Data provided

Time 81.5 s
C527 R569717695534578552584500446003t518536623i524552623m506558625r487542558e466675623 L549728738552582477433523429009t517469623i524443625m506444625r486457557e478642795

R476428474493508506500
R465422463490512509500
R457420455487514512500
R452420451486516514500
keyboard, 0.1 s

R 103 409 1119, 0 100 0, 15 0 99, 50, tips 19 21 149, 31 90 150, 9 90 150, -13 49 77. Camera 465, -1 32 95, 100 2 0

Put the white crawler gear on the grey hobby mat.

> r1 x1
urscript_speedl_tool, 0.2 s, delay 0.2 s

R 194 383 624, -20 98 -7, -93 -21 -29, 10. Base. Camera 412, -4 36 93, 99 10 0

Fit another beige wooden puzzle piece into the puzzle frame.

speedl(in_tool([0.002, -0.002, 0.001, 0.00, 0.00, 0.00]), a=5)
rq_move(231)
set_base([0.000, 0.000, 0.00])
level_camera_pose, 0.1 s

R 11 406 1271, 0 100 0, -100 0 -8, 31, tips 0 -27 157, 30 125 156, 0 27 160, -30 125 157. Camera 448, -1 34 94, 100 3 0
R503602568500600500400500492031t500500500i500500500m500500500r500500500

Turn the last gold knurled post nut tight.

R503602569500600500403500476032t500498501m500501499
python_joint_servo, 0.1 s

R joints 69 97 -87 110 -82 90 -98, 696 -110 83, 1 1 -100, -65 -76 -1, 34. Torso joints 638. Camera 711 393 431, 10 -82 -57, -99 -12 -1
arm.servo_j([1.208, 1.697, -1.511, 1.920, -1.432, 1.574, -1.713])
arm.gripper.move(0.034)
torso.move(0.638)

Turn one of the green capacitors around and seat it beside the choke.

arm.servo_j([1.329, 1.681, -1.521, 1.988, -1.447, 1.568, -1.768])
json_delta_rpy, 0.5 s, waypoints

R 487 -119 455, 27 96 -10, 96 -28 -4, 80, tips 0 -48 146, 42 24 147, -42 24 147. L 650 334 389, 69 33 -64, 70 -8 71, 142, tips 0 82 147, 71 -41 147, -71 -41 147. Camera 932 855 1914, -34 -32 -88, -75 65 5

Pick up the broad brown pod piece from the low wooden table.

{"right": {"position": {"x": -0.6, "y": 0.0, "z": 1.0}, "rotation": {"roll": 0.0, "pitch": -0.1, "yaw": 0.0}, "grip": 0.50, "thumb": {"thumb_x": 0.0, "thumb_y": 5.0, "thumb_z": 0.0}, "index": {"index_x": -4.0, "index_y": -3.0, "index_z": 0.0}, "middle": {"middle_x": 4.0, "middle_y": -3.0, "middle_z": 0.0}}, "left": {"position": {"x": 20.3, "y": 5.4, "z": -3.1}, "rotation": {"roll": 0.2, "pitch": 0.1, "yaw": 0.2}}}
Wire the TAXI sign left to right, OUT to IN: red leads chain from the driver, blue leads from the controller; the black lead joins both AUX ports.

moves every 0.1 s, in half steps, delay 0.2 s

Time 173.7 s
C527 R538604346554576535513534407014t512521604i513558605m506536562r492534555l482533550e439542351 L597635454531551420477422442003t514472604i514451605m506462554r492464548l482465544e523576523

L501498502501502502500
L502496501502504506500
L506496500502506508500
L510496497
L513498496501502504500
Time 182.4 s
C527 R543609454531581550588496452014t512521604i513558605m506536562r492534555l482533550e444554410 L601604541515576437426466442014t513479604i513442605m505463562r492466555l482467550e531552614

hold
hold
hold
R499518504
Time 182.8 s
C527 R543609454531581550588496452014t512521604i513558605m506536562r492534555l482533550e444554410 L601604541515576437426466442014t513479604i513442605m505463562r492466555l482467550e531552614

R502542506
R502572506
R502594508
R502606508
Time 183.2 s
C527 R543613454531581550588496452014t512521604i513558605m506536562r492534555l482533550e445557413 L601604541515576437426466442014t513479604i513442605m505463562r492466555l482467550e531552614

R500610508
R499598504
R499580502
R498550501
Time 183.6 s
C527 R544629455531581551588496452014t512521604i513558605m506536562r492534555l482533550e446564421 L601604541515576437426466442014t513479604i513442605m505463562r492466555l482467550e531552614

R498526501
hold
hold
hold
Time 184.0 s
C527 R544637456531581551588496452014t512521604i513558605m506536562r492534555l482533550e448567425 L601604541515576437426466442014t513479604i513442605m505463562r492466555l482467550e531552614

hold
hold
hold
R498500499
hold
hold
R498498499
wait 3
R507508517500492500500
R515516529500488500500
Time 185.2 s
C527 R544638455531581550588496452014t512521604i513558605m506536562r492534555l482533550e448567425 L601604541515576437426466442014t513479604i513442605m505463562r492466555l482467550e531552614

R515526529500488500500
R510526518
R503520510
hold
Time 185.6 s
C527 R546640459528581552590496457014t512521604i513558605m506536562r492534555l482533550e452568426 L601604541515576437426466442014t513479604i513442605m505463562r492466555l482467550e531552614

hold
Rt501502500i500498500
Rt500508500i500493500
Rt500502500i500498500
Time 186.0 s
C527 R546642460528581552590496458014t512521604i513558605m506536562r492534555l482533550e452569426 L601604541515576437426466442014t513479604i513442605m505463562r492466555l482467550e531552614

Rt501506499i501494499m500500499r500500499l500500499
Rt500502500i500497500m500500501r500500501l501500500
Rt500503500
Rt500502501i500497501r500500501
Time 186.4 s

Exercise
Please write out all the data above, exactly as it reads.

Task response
Time 81.5 s
C527 R569717695534578552584500446003t518536623i524552623m506558625r487542558e466675623 L549728738552582477433523429009t517469623i524443625m506444625r486457557e478642795

R476428474493508506500
R465422463490512509500
R457420455487514512500
R452420451486516514500
keyboard, 0.1 s

R 103 409 1119, 0 100 0, 15 0 99, 50, tips 19 21 149, 31 90 150, 9 90 150, -13 49 77. Camera 465, -1 32 95, 100 2 0

Put the white crawler gear on the grey hobby mat.

> r1 x1
urscript_speedl_tool, 0.2 s, delay 0.2 s

R 194 383 624, -20 98 -7, -93 -21 -29, 10. Base. Camera 412, -4 36 93, 99 10 0

Fit another beige wooden puzzle piece into the puzzle frame.

speedl(in_tool([0.002, -0.002, 0.001, 0.00, 0.00, 0.00]), a=5)
rq_move(231)
set_base([0.000, 0.000, 0.00])
level_camera_pose, 0.1 s

R 11 406 1271, 0 100 0, -100 0 -8, 31, tips 0 -27 157, 30 125 156, 0 27 160, -30 125 157. Camera 448, -1 34 94, 100 3 0
R503602568500600500400500492031t500500500i500500500m500500500r500500500

Turn the last gold knurled post nut tight.

R503602569500600500403500476032t500498501m500501499
python_joint_servo, 0.1 s

R joints 69 97 -87 110 -82 90 -98, 696 -110 83, 1 1 -100, -65 -76 -1, 34. Torso joints 638. Camera 711 393 431, 10 -82 -57, -99 -12 -1
arm.servo_j([1.208, 1.697, -1.511, 1.920, -1.432, 1.574, -1.713])
arm.gripper.move(0.034)
torso.move(0.638)

Turn one of the green capacitors around and seat it beside the choke.

arm.servo_j([1.329, 1.681, -1.521, 1.988, -1.447, 1.568, -1.768])
json_delta_rpy, 0.5 s, waypoints

R 487 -119 455, 27 96 -10, 96 -28 -4, 80, tips 0 -48 146, 42 24 147, -42 24 147. L 650 334 389, 69 33 -64, 70 -8 71, 142, tips 0 82 147, 71 -41 147, -71 -41 147. Camera 932 855 1914, -34 -32 -88, -75 65 5

Pick up the broad brown pod piece from the low wooden table.

{"right": {"position": {"x": -0.6, "y": 0.0, "z": 1.0}, "rotation": {"roll": 0.0, "pitch": -0.1, "yaw": 0.0}, "grip": 0.50, "thumb": {"thumb_x": 0.0, "thumb_y": 5.0, "thumb_z": 0.0}, "index": {"index_x": -4.0, "index_y": -3.0, "index_z": 0.0}, "middle": {"middle_x": 4.0, "middle_y": -3.0, "middle_z": 0.0}}, "left": {"position": {"x": 20.3, "y": 5.4, "z": -3.1}, "rotation": {"roll": 0.2, "pitch": 0.1, "yaw": 0.2}}}
Wire the TAXI sign left to right, OUT to IN: red leads chain from the driver, blue leads from the controller; the black lead joins both AUX ports.

moves every 0.1 s, in half steps, delay 0.2 s

Time 173.7 s
C527 R538604346554576535513534407014t512521604i513558605m506536562r492534555l482533550e439542351 L597635454531551420477422442003t514472604i514451605m506462554r492464548l482465544e523576523

L501498502501502502500
L502496501502504506500
L506496500502506508500
L510496497
L513498496501502504500
Time 182.4 s
C527 R543609454531581550588496452014t512521604i513558605m506536562r492534555l482533550e444554410 L601604541515576437426466442014t513479604i513442605m505463562r492466555l482467550e531552614

hold
hold
hold
R499518504
Time 182.8 s
C527 R543609454531581550588496452014t512521604i513558605m506536562r492534555l482533550e444554410 L601604541515576437426466442014t513479604i513442605m505463562r492466555l482467550e531552614

R502542506
R502572506
R502594508
R502606508
Time 183.2 s
C527 R543613454531581550588496452014t512521604i513558605m506536562r492534555l482533550e445557413 L601604541515576437426466442014t513479604i513442605m505463562r492466555l482467550e531552614

R500610508
R499598504
R499580502
R498550501
Time 183.6 s
C527 R544629455531581551588496452014t512521604i513558605m506536562r492534555l482533550e446564421 L601604541515576437426466442014t513479604i513442605m505463562r492466555l482467550e531552614

R498526501
hold
hold
hold
Time 184.0 s
C527 R544637456531581551588496452014t512521604i513558605m506536562r492534555l482533550e448567425 L601604541515576437426466442014t513479604i513442605m505463562r492466555l482467550e531552614

hold
hold
hold
R498500499
hold
hold
R498498499
wait 3
R507508517500492500500
R515516529500488500500
Time 185.2 s
C527 R544638455531581550588496452014t512521604i513558605m506536562r492534555l482533550e448567425 L601604541515576437426466442014t513479604i513442605m505463562r492466555l482467550e531552614

R515526529500488500500
R510526518
R503520510
hold
Time 185.6 s
C527 R546640459528581552590496457014t512521604i513558605m506536562r492534555l482533550e452568426 L601604541515576437426466442014t513479604i513442605m505463562r492466555l482467550e531552614

hold
Rt501502500i500498500
Rt500508500i500493500
Rt500502500i500498500
Time 186.0 s
C527 R546642460528581552590496458014t512521604i513558605m506536562r492534555l482533550e452569426 L601604541515576437426466442014t513479604i513442605m505463562r492466555l482467550e531552614

Rt501506499i501494499m500500499r500500499l500500499
Rt500502500i500497500m500500501r500500501l501500500
Rt500503500
Rt500502501i500497501r500500501
Time 186.4 s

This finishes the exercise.